Does Weight Matter in the Workplace?
While perusing my Twitter feed the other day, I came across a ridiculous tweet from Cosmopolitan magazine that got me thinking about weight in the workplace:
— Cosmopolitan (@Cosmopolitan) January 4, 2016
A little background—Ashley Benson is one of the four stars of the hit ABC Family show “Pretty Little Liars”—and believe me, she is nowhere near fat. In fact, she even admits that she’s a size 2 in both the short Cosmo piece and the longer article that it is based on, which appeared in Ocean Drive.
This all begs the question—since when was a size 2 too fat?
Well, Hollywood is a terrible and subjective sort of beast.
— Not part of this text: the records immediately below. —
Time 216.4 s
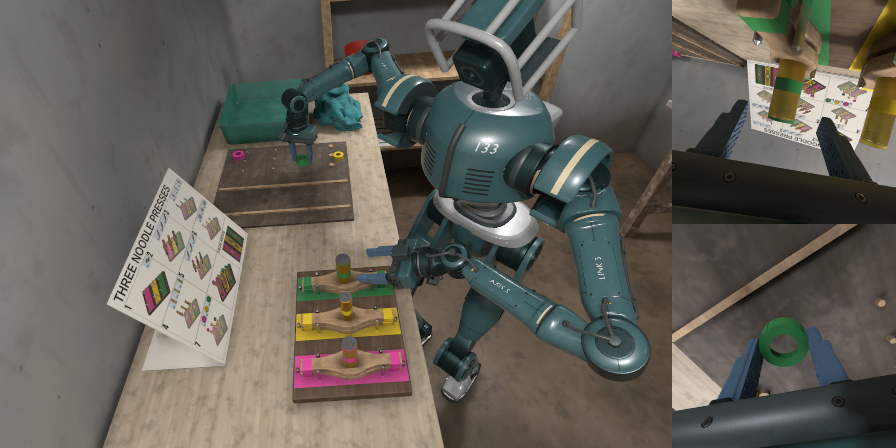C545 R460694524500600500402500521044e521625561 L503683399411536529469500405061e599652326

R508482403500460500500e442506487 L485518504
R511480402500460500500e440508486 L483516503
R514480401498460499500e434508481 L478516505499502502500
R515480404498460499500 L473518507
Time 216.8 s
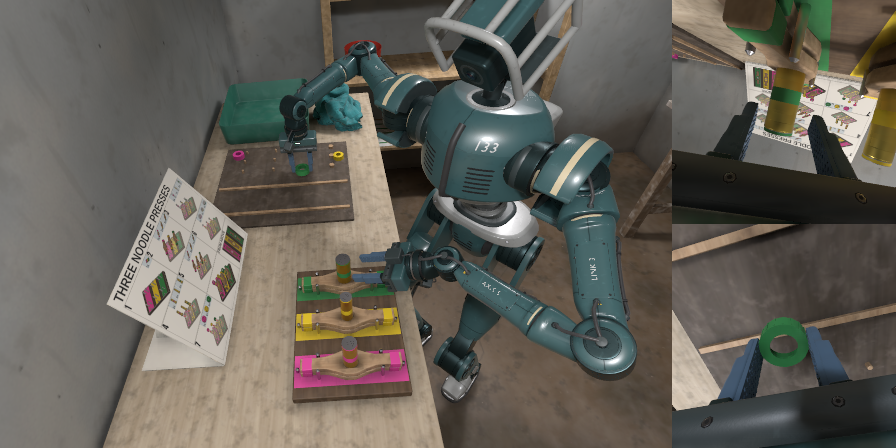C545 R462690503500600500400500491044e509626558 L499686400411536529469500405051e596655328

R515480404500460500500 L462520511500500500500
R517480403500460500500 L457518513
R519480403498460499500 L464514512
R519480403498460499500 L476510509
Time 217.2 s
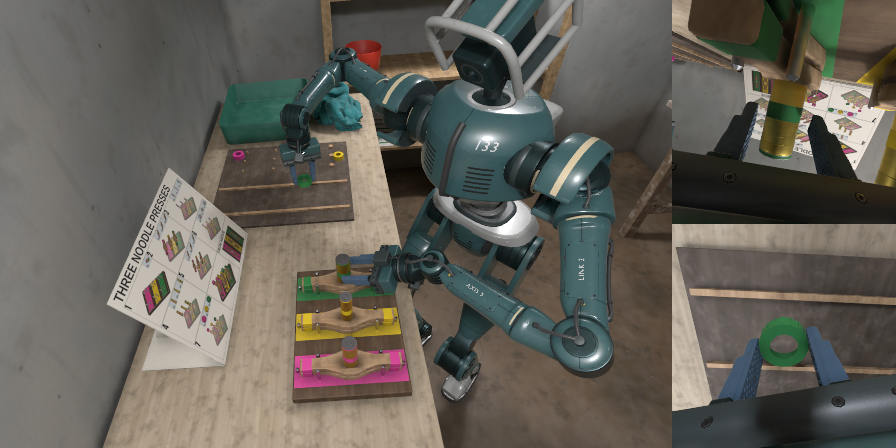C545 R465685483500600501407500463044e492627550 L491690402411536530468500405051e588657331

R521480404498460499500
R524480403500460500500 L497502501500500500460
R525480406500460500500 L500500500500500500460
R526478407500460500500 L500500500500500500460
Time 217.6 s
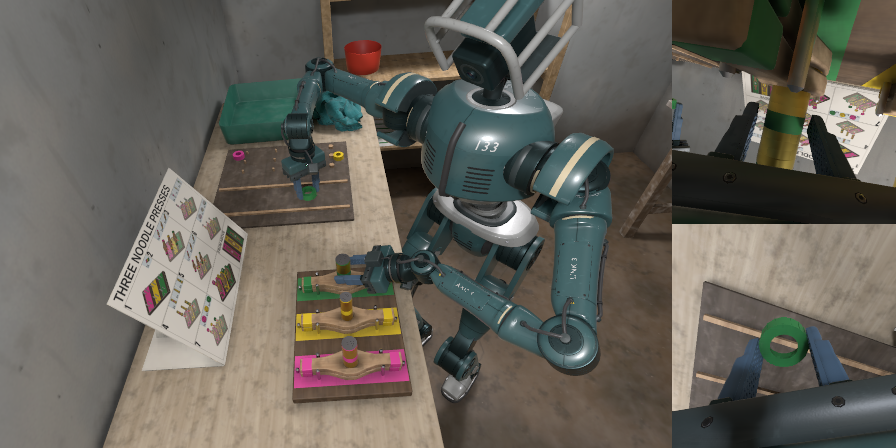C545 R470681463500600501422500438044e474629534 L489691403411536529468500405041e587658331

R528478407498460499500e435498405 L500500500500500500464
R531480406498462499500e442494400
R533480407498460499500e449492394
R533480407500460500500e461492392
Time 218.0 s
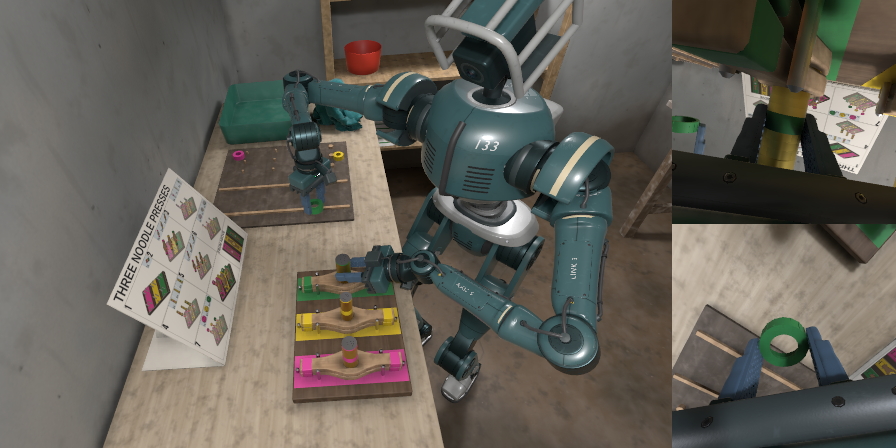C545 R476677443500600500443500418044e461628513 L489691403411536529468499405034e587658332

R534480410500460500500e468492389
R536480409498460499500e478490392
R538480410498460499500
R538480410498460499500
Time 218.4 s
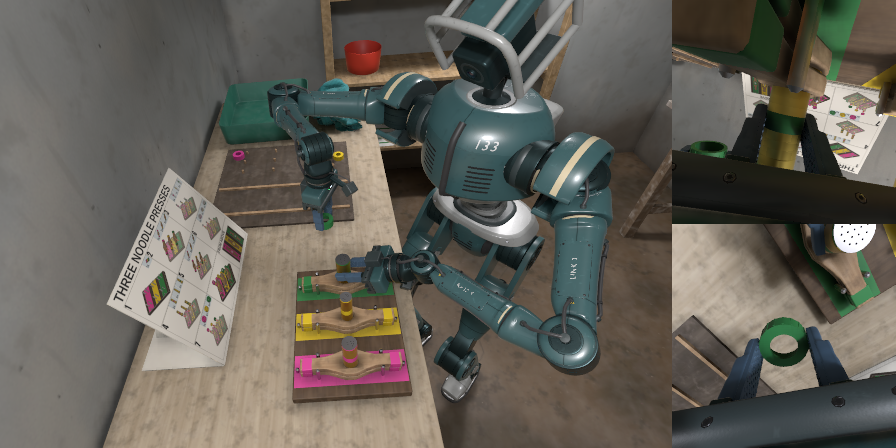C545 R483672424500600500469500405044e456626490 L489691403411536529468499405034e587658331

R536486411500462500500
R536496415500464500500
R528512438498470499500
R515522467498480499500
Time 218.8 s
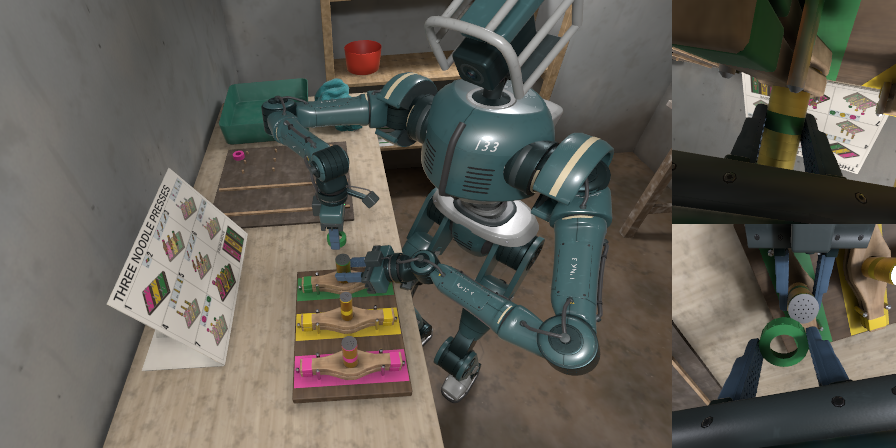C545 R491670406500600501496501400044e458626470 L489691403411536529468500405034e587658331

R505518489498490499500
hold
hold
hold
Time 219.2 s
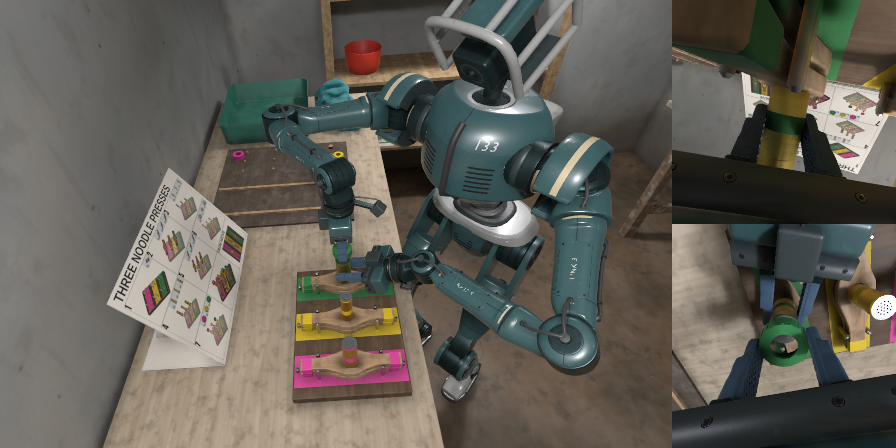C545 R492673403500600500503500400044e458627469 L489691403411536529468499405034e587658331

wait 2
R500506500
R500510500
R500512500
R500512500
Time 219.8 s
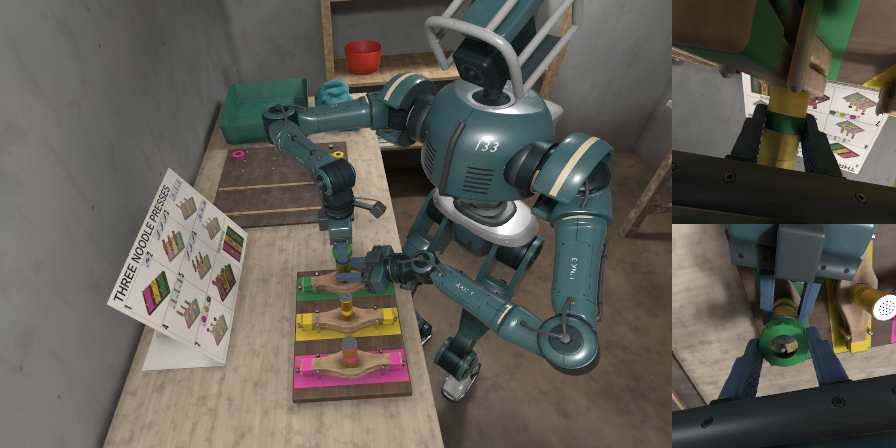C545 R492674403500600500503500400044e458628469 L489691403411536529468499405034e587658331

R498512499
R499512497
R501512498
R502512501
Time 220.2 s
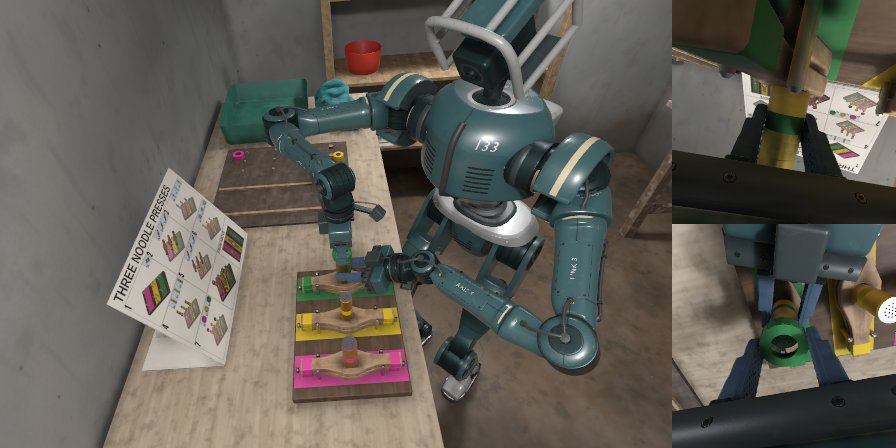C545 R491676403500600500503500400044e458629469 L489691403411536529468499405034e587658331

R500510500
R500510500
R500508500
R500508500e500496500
Benson is not the first young woman in show business to make a comment about someone saying she is too fat. Jennifer Lawrence, for instance, has always been outspoken about her love for food, and she has said on more than one occasion that she is considered a “fat actress.” As with Benson, Lawrence is definitely not fat. She is, however, curvy in that effortless way that makes her a bombshell.
So is Hollywood saying that skinny (i.e. without curves) is perfect and curvy is fat? What about the average woman in the United States, who is 5’ 4” and weighs 166 pounds?
It caused me to take a step back and think about the fact that Ashley Benson’s and Jennifer Lawrence’s workplaces are Hollywood. Their sources of livelihood are their acting chops and their appearances. So, when thought of in that way, wouldn’t being turned down for a part because you are “too fat” be considered workplace discrimination?
Surprisingly, no. There is really only one state in the United States–Michigan–that has any sort of law about weight discrimination in the workplace, and even then, it’s really difficult to prove in a courtroom. In 2013, a large number of cocktail waitresses tried to sue a casino in Atlantic City, New Jersey for forcing them to do weigh-ins and lose weight on a regular basis, and they lost. Overweight and obese people–and those are subjective terms, since everyone who isn’t a medical doctor has a different opinion on what constitutes an obese person–are not a protected class. This means that, legally, workplaces can discriminate against obese job applicants and employees.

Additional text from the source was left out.